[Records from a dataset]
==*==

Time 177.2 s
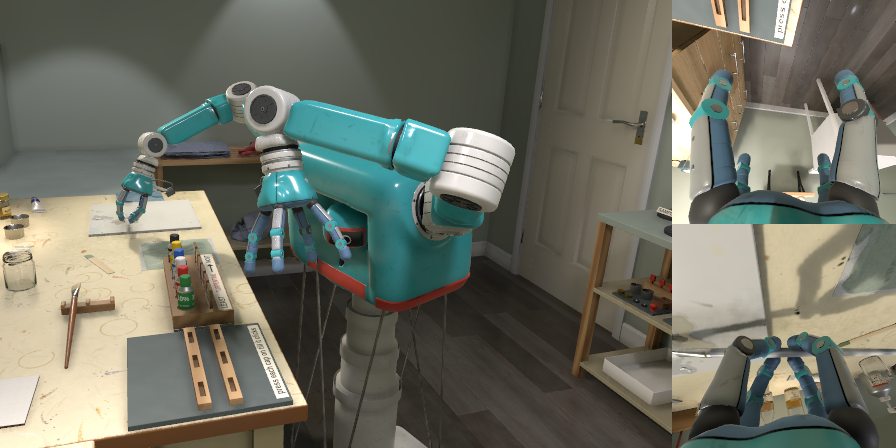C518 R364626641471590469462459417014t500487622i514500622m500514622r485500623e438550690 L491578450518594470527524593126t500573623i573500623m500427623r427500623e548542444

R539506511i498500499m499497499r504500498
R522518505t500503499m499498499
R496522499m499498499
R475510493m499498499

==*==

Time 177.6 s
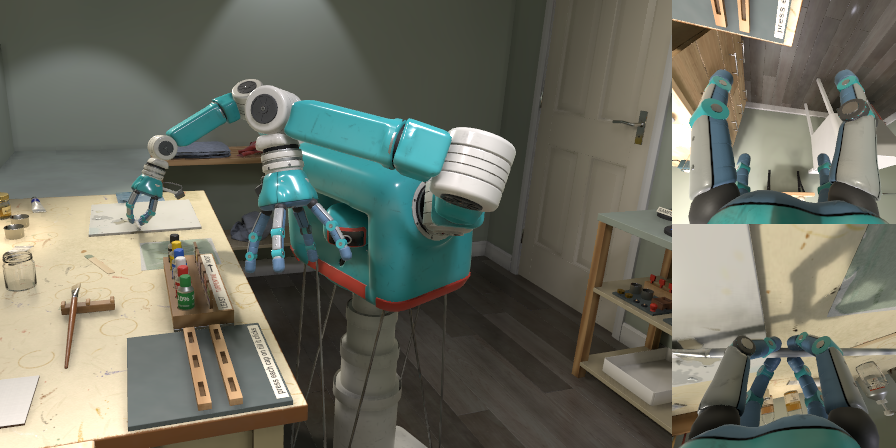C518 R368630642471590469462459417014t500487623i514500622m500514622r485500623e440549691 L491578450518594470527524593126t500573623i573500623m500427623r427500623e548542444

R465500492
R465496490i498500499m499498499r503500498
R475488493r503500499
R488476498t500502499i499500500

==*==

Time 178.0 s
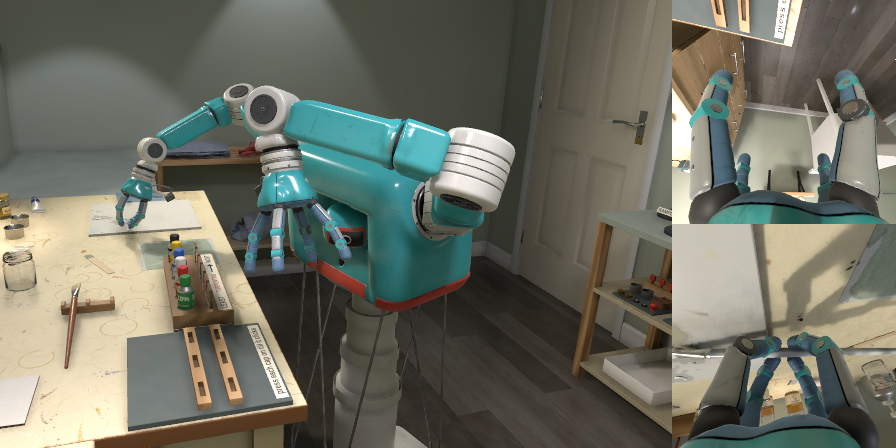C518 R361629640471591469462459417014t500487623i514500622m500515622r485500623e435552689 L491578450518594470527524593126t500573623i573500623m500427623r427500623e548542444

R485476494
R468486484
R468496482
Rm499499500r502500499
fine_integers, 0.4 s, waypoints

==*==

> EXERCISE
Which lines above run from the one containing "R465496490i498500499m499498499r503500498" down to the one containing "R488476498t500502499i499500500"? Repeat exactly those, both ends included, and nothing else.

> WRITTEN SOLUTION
R465496490i498500499m499498499r503500498
R475488493r503500499
R488476498t500502499i499500500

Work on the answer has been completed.